Ich muss zugeben, einen solchen Strand hätte ich in Norwegen gar nicht erwartet.
Ein Holzweg führte mich durch herrliche Sanddünen zum Meer. Das im Sonnenlicht leicht türkis glänzende Wasser war zwar kalt, aber doch zwischendurch eine gute Abwechslung zu dem warmen weichen Sand. Die Kombination aus Wellenrauschen und Sonne war so entspannend, dass mir möglicherweise auch kurz die Augen zufielen...
Das einzige, was die Idylle gelegentlich störte, waren die auf dem nahen Flughafen startenden und landenden Offshore-Helikopter.
Anschließend fuhr ich an der Küste entlang weiter in den Süden. Die Landschaft veränderte sich wieder und war nun geprägt von Felsen. Anders als im Norden wirkten diese hier jedoch irgendwie runder, fast wie abgeschliffen.Lue lisää
Trollpikken
2. elokuuta, Norja ⋅ ☀️ 15 °C
Heute startete ich eine kleine Wanderung bei Egersund. Wenn die Trolltunga schon nicht auf meinem Weg lag, so besuchte ich dann doch zumindest die kleine Variante: den Trollpikken (welches Troll-Körperteil damit gemeint ist, überlasse ich mal euren eigenen Übersetzern...).
Trollpikken entstand während der letzten Eiszeit, als große Teile Norwegens von dickem Eis bedeckt waren. Als das Eis zu schmelzen begann, sickerte Wasser in Risse im Grundgestein. Dieses Wasser gefror, dehnte sich aus und brach Gesteinsstücke ab – ein Prozess, der als Frostsprengung bekannt ist. Als die schwere Eiskappe schmolz, verschwand der Druck, wodurch sich noch mehr Risse bildeten.

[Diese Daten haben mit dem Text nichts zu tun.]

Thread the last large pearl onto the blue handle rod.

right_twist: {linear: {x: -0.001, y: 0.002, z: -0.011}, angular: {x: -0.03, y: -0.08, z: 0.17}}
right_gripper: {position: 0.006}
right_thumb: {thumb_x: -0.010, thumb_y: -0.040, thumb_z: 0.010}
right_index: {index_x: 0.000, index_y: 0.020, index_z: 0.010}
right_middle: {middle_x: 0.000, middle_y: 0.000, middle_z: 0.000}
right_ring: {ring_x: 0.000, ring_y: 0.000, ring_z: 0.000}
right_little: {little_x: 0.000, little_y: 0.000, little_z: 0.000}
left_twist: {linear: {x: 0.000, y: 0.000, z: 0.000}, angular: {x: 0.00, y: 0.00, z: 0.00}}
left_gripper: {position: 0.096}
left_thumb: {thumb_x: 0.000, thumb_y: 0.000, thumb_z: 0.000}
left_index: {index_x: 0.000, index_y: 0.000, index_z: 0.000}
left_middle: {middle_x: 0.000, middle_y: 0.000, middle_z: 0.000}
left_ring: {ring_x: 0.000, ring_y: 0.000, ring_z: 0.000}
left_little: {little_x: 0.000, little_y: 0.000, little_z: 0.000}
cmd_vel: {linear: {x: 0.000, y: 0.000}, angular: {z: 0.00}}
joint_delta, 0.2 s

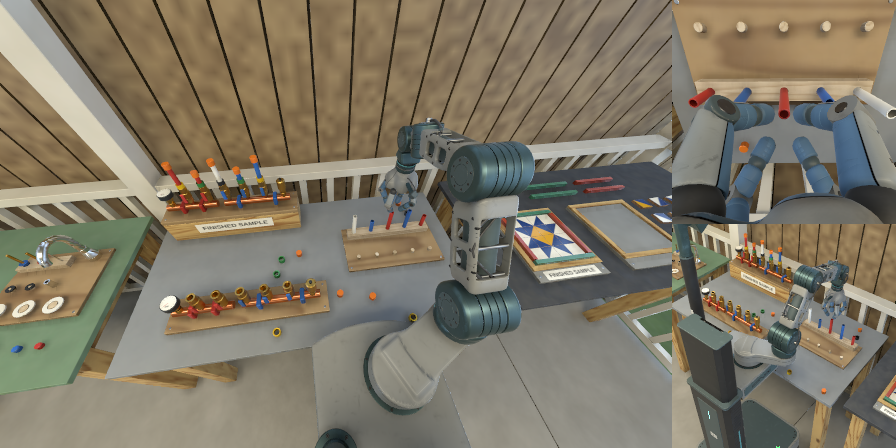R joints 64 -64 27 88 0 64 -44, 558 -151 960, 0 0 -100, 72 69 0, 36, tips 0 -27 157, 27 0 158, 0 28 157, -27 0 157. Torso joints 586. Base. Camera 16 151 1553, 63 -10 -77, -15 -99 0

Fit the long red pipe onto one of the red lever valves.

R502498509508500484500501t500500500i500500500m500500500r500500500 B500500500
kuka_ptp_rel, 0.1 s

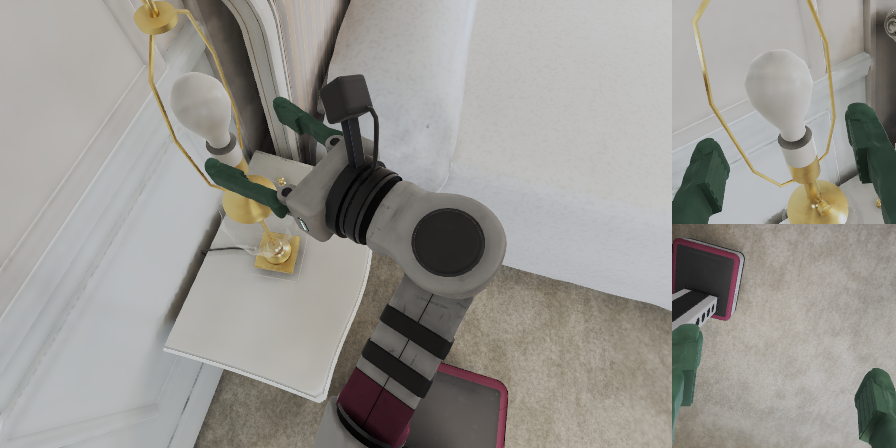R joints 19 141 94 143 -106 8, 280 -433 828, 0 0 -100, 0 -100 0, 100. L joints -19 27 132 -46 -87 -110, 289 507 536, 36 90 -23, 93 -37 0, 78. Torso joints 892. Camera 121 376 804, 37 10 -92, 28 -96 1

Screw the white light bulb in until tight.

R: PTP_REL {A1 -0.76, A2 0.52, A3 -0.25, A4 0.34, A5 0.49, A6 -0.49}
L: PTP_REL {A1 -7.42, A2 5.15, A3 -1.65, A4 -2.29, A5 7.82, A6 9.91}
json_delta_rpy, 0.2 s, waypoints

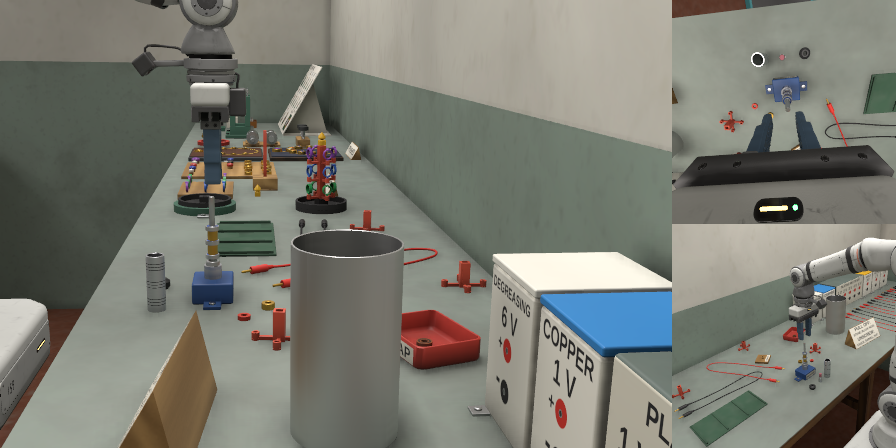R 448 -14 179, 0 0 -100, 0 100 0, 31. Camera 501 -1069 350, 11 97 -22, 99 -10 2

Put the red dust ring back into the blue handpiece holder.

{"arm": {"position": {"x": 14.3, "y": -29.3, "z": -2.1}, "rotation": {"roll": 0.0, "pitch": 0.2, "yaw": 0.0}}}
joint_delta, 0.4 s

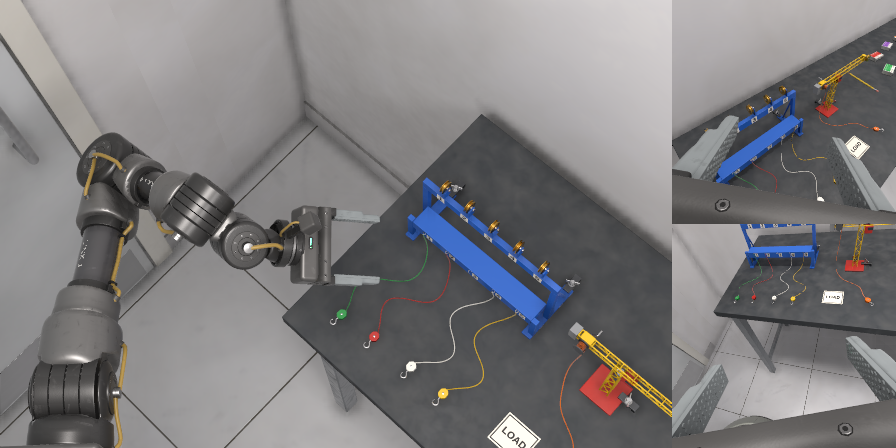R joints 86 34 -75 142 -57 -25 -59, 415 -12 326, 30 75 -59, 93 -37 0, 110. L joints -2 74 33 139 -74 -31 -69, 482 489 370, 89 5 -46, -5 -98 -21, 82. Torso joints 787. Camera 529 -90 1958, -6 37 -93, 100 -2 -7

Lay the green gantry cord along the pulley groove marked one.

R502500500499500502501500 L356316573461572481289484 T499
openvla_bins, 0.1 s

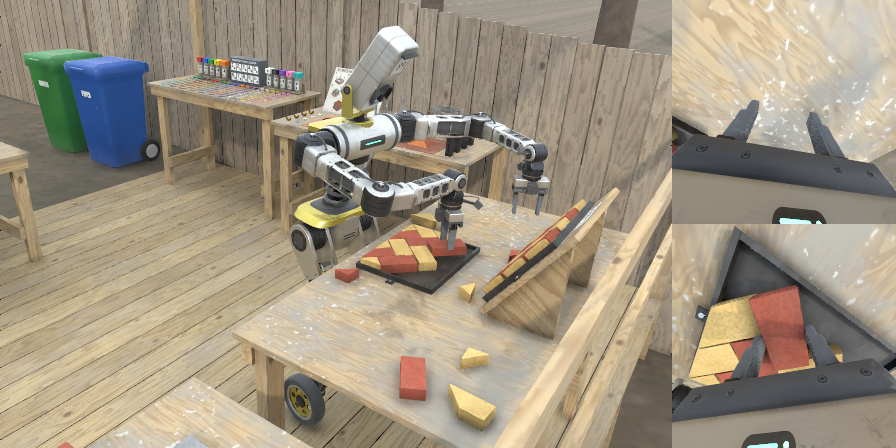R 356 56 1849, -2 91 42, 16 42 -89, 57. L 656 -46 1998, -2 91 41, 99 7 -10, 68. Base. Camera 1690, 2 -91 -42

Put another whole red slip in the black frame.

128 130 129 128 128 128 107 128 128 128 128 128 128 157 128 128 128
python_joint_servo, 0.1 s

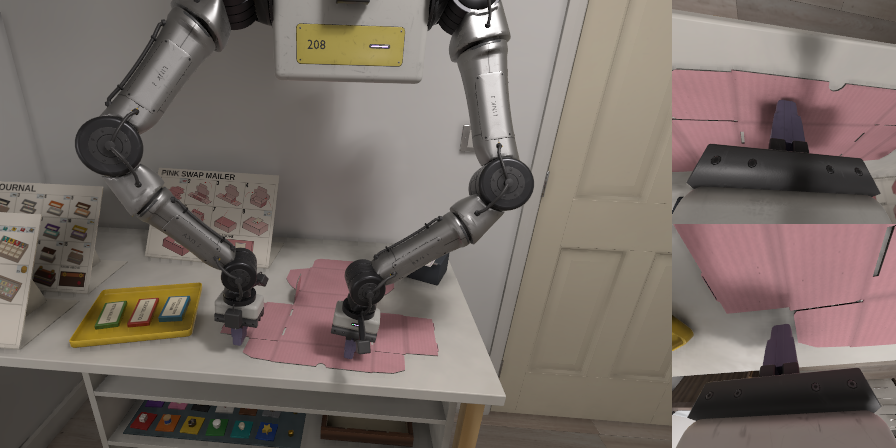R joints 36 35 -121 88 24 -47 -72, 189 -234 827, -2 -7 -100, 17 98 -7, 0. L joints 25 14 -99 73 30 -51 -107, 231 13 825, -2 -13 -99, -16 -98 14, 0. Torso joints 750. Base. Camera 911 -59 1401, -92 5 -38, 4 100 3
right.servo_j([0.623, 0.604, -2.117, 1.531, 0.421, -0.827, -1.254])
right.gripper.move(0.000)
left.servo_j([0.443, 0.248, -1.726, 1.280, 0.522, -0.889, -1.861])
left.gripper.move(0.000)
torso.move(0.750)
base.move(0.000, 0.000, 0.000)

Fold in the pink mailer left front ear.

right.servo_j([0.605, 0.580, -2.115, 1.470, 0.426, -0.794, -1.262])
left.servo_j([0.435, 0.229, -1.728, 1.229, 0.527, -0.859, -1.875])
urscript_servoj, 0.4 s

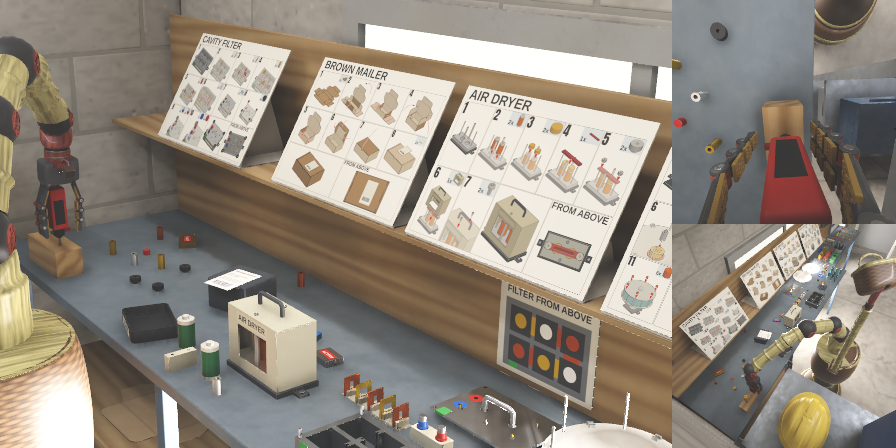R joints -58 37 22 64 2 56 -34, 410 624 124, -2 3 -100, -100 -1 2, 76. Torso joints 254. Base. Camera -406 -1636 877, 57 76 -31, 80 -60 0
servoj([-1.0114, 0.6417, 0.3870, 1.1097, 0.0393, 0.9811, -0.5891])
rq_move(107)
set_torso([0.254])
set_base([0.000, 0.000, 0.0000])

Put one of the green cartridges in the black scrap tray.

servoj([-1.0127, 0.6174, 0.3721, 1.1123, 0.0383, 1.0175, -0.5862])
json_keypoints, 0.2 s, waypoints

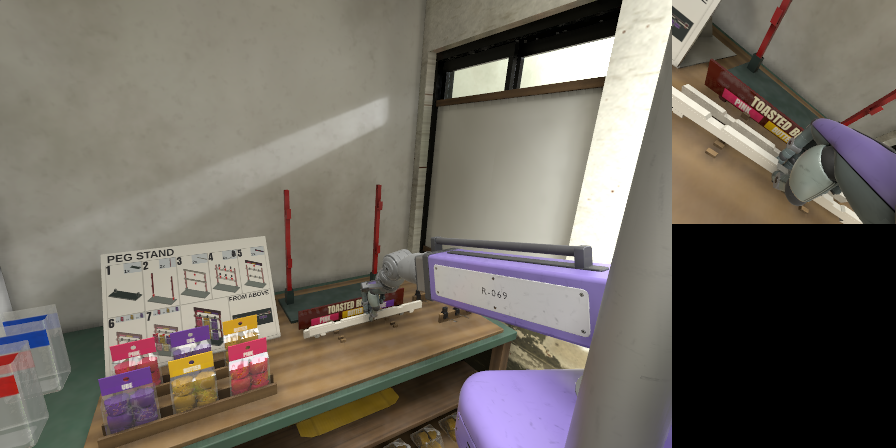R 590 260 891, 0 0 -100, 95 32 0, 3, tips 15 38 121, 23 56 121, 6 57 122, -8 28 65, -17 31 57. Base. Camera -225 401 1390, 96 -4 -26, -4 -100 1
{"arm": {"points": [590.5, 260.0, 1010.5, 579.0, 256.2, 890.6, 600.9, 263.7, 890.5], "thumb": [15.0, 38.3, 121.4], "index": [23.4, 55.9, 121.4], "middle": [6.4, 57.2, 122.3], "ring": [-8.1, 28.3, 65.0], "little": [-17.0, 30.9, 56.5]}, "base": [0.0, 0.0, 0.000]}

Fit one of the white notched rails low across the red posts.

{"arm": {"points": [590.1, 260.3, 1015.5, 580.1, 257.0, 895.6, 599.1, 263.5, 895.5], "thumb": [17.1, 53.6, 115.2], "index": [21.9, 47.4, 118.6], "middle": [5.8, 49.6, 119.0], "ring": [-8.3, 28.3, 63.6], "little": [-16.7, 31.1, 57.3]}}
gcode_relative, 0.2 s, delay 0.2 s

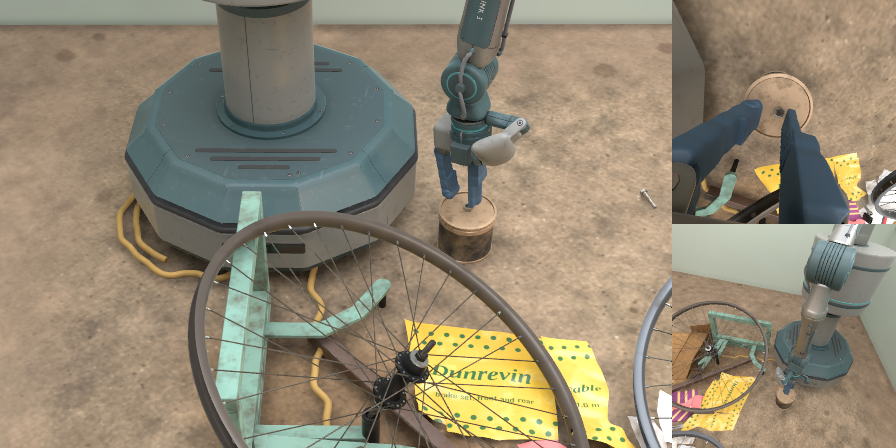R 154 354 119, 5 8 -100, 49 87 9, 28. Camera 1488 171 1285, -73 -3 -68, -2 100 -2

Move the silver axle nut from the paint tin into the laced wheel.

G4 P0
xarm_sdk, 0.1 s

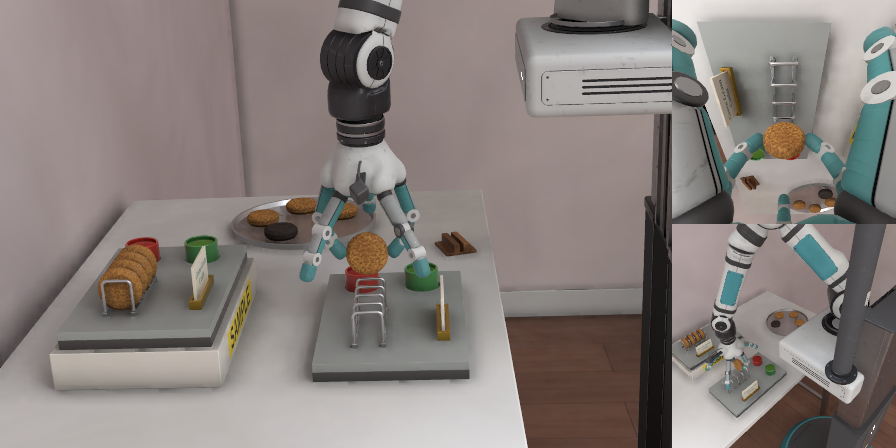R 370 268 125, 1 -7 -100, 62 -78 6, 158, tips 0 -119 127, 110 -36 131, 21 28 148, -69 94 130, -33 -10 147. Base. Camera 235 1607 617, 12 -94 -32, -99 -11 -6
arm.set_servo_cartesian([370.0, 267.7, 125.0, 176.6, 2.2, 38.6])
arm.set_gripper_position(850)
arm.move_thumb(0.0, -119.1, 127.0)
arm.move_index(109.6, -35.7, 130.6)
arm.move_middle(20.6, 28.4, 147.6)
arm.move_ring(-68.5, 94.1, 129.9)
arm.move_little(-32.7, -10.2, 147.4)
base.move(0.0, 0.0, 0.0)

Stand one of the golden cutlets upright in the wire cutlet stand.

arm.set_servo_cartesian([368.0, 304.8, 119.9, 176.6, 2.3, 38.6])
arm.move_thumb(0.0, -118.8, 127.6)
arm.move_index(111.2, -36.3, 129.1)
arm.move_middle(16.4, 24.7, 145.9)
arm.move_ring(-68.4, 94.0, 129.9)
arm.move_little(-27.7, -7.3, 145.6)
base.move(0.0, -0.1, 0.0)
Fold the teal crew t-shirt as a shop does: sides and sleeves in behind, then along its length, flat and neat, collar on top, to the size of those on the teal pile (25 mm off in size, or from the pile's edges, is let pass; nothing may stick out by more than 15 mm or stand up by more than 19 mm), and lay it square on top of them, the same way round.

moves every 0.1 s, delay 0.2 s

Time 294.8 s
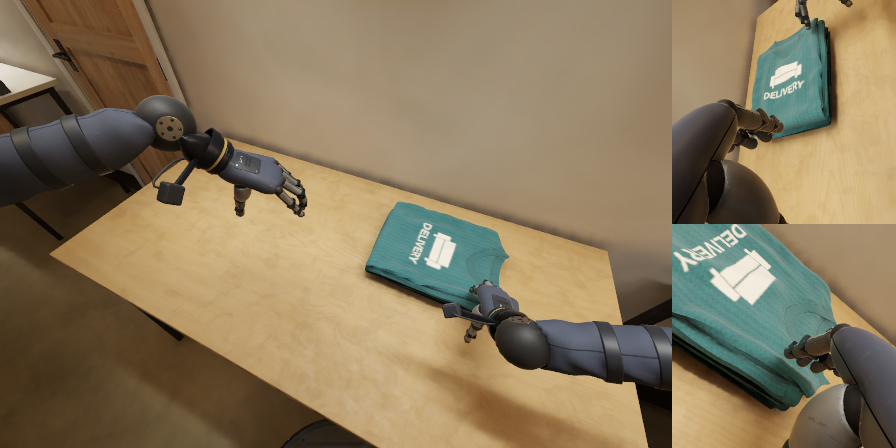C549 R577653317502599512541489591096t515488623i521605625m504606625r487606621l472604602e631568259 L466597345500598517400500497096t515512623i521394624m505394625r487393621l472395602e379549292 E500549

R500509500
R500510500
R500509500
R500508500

Die Eismassen transportierten auch große Felsblöcke, die Findlinge. Trollpikken ist ein solcher Block aus dem lokalen Gesteinstyp Anorthosit. Er brach ab und verkeilte sich dort, wo er jetzt steht – ein einzigartiges Ergebnis natürlicher Kräfte vor mehr als 10.000 Jahren!
In der Nacht von Samstag, dem 24. Juni 2017, wurde der Trollpikken abgebrochen – ein Akt des Vandalismus, der im ganzen Land Schlagzeilen machte. An diesem Morgen wurde der 12 Tonnen schwere Steinblock direkt unterhalb seines ursprünglichen Standorts auf dem Boden liegend gefunden – völlig unbeschädigt! Schnell wurde eine Spendenkampagne gestartet, um die ikonische Felsformation wiederherzustellen. Im Nu war das Ziel von 200.000 NOK erreicht. Nach sorgfältiger Planung und Vorbereitung begann die Wiederaufstellung am 6. Juli mit Hilfe lokaler Bauunternehmer. Es war eine schwierige und anspruchsvolle Aufgabe, die Flaschenzüge, vier Meter lange Eisenstangen und reine Muskelkraft erforderte.
Gegen 17:00 Uhr am nächsten Tag war der Trollpikken wieder an seinem Platz – nur 14 Tage nach dem Vandalismus!
Trollpikken war vor dem Vorfall kaum bekannt, wurde aber über Nacht weltberühmt.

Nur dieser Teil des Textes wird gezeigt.